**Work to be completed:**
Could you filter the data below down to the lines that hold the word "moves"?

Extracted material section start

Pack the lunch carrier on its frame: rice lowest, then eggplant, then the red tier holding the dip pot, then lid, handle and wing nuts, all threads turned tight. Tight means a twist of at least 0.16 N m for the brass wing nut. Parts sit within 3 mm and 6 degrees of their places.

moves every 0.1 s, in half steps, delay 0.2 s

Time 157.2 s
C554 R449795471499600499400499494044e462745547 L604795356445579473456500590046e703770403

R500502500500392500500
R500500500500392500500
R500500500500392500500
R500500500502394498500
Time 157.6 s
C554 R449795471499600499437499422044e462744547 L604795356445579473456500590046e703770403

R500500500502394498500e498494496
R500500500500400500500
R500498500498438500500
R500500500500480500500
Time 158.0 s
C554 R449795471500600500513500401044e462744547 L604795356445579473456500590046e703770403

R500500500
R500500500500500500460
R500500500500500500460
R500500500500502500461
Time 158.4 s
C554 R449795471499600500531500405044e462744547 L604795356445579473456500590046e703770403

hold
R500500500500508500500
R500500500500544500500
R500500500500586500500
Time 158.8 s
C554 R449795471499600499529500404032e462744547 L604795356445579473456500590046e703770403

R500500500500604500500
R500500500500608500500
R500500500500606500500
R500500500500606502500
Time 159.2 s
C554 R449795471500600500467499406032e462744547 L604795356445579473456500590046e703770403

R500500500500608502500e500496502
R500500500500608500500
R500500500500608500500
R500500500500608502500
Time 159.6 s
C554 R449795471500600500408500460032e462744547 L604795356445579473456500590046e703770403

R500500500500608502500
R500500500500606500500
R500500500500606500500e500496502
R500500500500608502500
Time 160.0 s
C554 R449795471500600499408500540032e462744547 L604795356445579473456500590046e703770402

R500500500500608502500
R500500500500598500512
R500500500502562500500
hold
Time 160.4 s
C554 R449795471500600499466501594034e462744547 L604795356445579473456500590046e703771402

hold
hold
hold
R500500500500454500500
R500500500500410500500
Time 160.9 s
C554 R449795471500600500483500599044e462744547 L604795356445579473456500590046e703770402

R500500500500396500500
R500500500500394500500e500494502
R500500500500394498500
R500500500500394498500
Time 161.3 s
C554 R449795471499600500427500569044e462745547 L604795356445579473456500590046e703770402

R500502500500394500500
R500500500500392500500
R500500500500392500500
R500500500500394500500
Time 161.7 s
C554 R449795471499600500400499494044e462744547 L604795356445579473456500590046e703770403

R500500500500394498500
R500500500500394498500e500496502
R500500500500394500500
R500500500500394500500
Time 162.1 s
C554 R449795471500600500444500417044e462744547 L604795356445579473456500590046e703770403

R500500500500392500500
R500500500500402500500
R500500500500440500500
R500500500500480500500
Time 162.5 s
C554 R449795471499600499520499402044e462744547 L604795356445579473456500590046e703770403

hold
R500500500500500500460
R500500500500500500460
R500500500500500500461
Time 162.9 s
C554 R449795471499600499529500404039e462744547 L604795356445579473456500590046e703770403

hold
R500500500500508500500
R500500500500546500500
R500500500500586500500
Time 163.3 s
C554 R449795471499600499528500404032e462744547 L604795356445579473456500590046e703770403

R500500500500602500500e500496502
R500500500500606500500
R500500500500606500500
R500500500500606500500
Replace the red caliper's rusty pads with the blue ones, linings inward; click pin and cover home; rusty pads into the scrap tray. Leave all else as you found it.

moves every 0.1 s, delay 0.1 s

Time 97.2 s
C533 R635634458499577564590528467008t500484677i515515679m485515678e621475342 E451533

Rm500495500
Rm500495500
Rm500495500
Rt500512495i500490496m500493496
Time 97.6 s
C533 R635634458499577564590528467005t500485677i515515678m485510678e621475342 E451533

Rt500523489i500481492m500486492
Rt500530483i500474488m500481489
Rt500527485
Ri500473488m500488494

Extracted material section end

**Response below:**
moves every 0.1 s, in half steps, delay 0.2 s
moves every 0.1 s, delay 0.1 s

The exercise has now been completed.